Doit-on considérer les Printemps arabes comme une parenthèse qui s’est refermée, après que l’expérience démocratique du plus important des pays arabes, l’Egypte, ait capoté, suite à la victoire électorale d’un parti islamiste, et provoqué le retour au pouvoir des militaires ? Marwan Muasher ne le croit pas, qui reste optimiste quant à l’avenir.

Après tout, fait-il observer, le Printemps des peuples qui secoua l’Europe en 1848, fut écrasé partout. Et c’est exact. Le soulèvement hongrois, dirigé par Kossuth, fut réprimé par la Russie. Les intellectuels tchèques du Congrès slave furent massacrés par les troupes autrichiennes et les survivants durent s’exiler. Tiens, parmi eux, un certain Antonin Dvorak… Sa symphonie du Nouveau Monde est imprégnée de la nostalgie du pays natal – ce qui n’est pas souvent compris… Le soulèvement de Vienne fut maté. Et souvenons-nous comment, chez nous, en France, la Révolution de février 1848 finit sur les tragiques « journées de juin » de la même année, au cours duquel le gouvernement républicain fit tirer sur les ouvriers révoltés.

Mais l’esprit de 1848, - libéralisme politique et principe des nationalités - finit tout de même par triompher en Europe progressivement au cours des années suivantes. Il le dut, selon Murwan Muasher, au progrès technique qui rendait les anciennes formes de domination obsolètes.

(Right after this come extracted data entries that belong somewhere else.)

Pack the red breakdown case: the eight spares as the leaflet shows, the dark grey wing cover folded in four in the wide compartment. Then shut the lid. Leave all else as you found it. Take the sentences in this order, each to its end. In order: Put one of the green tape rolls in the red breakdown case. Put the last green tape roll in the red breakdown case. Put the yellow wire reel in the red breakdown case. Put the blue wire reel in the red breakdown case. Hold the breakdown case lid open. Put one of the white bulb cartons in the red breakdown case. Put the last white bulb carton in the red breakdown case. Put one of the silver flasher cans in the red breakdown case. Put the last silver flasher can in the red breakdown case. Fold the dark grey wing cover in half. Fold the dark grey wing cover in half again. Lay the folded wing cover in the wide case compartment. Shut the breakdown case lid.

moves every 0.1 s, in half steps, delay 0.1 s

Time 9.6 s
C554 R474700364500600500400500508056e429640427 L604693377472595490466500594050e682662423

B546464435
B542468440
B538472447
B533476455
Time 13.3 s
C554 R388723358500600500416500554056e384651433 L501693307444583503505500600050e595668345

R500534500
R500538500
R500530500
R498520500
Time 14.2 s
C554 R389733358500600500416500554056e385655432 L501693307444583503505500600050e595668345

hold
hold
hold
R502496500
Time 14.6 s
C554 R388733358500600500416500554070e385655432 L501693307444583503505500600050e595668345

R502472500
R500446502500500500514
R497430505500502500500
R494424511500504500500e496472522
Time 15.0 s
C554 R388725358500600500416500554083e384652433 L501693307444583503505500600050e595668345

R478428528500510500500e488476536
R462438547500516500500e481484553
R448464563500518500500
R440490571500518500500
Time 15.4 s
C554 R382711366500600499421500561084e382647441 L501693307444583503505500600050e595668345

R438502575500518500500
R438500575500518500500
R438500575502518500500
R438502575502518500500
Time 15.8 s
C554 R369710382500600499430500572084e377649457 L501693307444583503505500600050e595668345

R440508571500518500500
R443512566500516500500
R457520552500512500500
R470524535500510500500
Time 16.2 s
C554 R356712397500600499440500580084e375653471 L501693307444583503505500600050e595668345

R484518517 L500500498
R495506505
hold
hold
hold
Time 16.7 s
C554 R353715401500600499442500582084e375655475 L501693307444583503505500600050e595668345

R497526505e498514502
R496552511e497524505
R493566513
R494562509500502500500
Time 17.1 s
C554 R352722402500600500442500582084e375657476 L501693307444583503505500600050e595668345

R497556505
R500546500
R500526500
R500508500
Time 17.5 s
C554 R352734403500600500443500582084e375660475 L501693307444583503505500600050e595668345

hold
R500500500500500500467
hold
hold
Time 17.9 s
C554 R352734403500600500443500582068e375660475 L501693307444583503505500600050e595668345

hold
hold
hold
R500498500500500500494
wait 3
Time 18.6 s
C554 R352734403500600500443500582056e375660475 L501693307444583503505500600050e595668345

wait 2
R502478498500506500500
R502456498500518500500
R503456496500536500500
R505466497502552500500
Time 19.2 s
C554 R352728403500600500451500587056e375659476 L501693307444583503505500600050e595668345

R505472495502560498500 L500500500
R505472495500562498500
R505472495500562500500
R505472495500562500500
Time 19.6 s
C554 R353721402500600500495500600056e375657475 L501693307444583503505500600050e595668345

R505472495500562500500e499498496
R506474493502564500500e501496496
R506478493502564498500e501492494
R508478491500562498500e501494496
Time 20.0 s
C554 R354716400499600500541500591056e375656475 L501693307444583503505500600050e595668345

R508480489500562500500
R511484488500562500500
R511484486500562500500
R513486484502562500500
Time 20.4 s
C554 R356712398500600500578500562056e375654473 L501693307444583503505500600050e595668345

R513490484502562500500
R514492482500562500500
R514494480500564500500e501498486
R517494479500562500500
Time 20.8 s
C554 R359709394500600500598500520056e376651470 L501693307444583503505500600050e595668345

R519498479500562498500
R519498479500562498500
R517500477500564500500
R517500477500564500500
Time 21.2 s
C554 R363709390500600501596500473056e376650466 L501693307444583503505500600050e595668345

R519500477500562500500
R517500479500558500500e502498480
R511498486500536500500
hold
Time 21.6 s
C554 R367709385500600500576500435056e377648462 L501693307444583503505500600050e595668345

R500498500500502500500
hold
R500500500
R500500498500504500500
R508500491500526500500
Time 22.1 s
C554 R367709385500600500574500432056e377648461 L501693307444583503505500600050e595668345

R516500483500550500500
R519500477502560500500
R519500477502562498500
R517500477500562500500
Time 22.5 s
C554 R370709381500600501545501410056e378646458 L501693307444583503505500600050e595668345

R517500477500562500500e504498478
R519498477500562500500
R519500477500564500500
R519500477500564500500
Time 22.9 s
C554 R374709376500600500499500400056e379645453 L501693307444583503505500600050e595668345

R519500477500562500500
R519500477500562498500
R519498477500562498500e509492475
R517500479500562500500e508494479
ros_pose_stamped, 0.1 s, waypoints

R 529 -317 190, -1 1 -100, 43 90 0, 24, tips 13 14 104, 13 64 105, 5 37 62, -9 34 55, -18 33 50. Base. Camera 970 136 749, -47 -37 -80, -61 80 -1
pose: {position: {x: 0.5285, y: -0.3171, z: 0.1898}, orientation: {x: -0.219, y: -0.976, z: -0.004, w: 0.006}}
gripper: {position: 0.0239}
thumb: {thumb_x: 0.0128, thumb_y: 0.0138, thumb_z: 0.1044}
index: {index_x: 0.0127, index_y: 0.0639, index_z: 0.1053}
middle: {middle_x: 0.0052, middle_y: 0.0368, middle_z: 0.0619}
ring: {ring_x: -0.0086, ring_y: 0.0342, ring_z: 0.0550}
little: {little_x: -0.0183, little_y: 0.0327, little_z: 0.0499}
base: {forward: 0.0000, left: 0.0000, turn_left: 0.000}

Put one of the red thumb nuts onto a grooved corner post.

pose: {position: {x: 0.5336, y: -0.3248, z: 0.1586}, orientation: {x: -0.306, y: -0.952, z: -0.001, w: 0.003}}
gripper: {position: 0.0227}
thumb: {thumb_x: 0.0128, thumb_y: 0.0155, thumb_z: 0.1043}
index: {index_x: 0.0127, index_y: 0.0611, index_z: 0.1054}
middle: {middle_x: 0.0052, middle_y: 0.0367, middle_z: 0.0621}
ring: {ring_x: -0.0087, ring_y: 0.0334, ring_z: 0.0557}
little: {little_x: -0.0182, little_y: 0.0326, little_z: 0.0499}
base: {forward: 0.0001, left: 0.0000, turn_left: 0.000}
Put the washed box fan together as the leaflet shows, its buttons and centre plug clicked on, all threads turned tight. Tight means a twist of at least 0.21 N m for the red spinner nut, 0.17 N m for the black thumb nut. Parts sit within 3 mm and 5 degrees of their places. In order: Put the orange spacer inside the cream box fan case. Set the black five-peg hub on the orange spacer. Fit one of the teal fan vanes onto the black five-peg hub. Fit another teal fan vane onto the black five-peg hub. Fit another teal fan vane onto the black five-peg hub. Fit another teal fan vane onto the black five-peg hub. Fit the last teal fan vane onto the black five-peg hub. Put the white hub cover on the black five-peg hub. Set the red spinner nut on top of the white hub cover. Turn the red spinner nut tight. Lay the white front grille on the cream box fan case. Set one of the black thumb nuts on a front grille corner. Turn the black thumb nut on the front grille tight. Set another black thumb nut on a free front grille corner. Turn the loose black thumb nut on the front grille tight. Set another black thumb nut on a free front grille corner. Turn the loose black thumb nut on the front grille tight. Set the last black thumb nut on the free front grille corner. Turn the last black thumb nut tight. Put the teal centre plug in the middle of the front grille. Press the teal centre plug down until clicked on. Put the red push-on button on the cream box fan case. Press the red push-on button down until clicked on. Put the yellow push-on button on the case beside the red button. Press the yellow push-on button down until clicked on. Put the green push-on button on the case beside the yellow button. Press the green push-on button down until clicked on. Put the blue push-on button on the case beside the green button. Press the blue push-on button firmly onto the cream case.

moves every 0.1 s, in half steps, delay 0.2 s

« Un processus du même ordre est en train de se produire dans le monde arabe », écrit-il. La jeunesse des pays arabes est connectée (240 millions de personnes, surtout les jeunes ont accès à internet). Comme on avait pu s’en rendre compte lors des Printemps, ils développent, parfois dans les marges du système, des activités économiques en phase avec la modernité mondialisée. Ces évolutions sont « largement passées inaperçues des pouvoirs publics » dans la mesure où leurs auteurs ont appris à se passer d’eux. Ils travaillent en dehors des structures traditionnelles, nouent des relations horizontales dans des sociétés encore fortement hiérarchisées.

Aujourd’hui, nombre de pays arabes souffrent d’une gouvernance désastreuse – « autoritarisme, corruption, systèmes éducatifs désuets, chômage ». Les systèmes politiques sont simplement en retard sur l’évolution des sociétés. Car celles-ci sont jeunes et dynamiques. Nous autres, en Europe, avons sans doute tort de nous focaliser sur des épiphénomènes comme le soi-disant Etat islamique – modèle qui ne fait guère rêver et qui est manifestement en recul. Le vrai défi du monde arabe, c’est la modernisation de ses institutions.